La source de tout don parfait est Dieu Amour – Deus caritas est –: «celui qui demeure dans l’amour, demeure en Dieu et Dieu en lui» (1 Jn 4, 16). L’Écriture Sainte raconte l’histoire de ce lien originel entre Dieu et l’humanité, qui précède la création elle-même. Saint Paul, écrivant aux chrétiens de la ville d’Éphèse, fait monter un hymne de reconnaissance et de louange au Père, Lui qui, avec une infinie bienveillance, met en œuvre, au cours des siècles, son dessein universel de salut, qui est un dessein d’amour. Dans son Fils Jésus – affirme l’Apôtre – Il «nous a choisis avant la création du monde, pour que nous soyons, dans l’amour, saints et irréprochables, sous son regard» (Ep 1, 4).Nous sommes aimés par Dieu "avant" même de venir à l’existence ! Mû exclusivement par son amour inconditionnel, Il nous a "créés de rien" (cf. 2M 7, 28) pour nous conduire à la pleine communion avec Lui.

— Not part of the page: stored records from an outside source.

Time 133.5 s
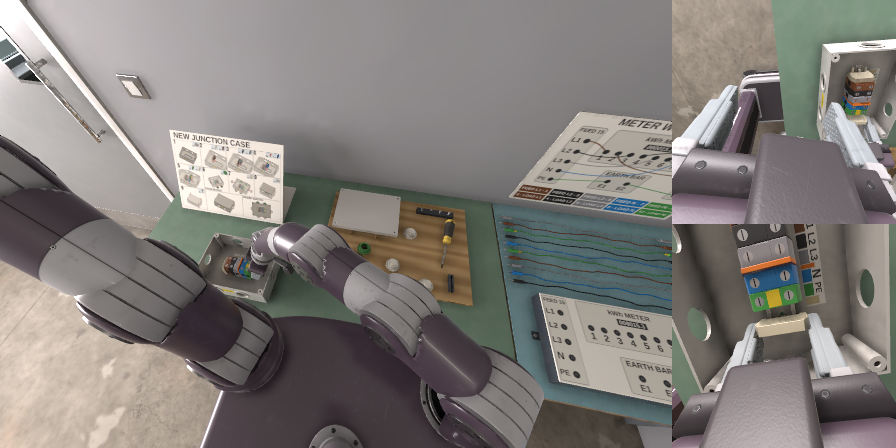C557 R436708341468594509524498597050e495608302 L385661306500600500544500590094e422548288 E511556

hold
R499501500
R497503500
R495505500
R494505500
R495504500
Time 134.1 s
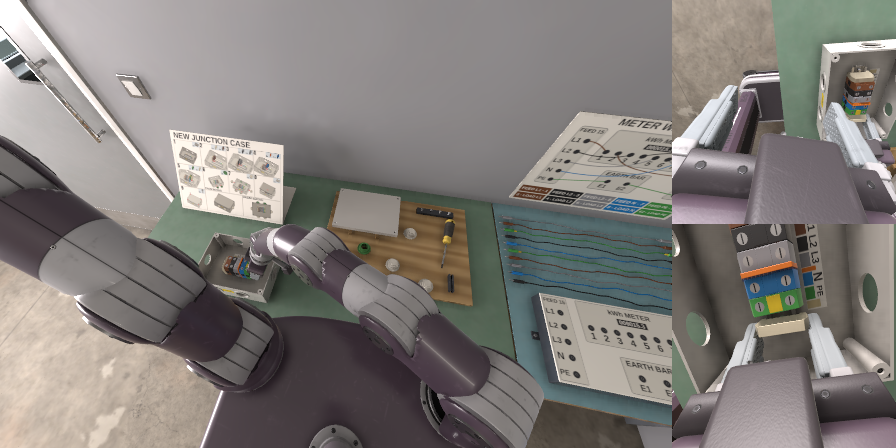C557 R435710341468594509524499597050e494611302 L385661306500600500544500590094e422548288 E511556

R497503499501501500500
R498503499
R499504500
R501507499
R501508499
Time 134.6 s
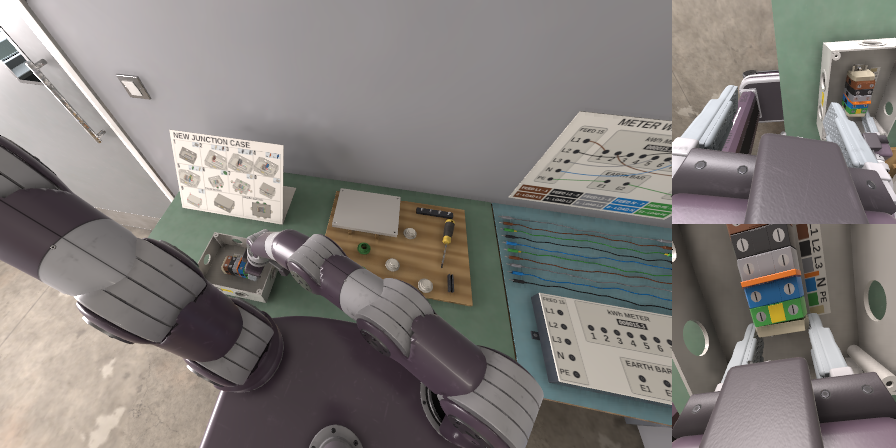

Saisi d’émerveillement devant l’œuvre de la Providence divine, le psalmiste s’exclame: «A voir ton ciel, ouvrage de tes doigts, la lune et les étoiles que tu fixas, qu’est-ce que l’homme pour que tu penses à lui, le fils d’un homme, pour que tu en prennes souci?» (Ps 8, 4-5).La vérité profonde de notre existence est ainsi contenue dans cet étonnant mystère: chaque créature, en particulier chaque personne humaine, est fruit d’une pensée et d’un acte de l’amour de Dieu, amour immense, fidèle, éternel (cf. Jr 31, 3). Découvrir cette réalité change véritablement notre vie en profondeur. Dans une page célèbre des Confessions, saint Augustin exprime avec une grande intensité sa découverte de Dieu, suprême beauté et suprême amour, un Dieu qui lui avait été toujours proche, auquel il ouvrait enfin son esprit et son cœur pour être transformé: «Bien tard je t'ai aimée, ô beauté si ancienne et si nouvelle, bien tard je t'ai aimée! Et voici que tu étais au-dedans, et moi au-dehors. C’est là que je te cherchais. Tout disgracieux, je me ruais sur tes gracieuses créatures. Tu étais avec moi et je n’étais pas avec toi. Loin de toi, elles me retenaient, elles qui ne seraient, si elles n’étaient en toi. Tu m’appelas, crias, rompis ma surdité. Tu brillas, et ta splendeur a ôté ma cécité; tu répandis ton parfum, je respirai, je soupirai, je t’ai goûté, et j’eus faim et soif; tu m’as touché, et je brûlai du désir de ta paix.» (X, 27.38). Par ces images, le saint Évêque d’Hippone cherche à décrire le mystère ineffable de la rencontre avec Dieu, avec son amour qui transforme toute l’existence.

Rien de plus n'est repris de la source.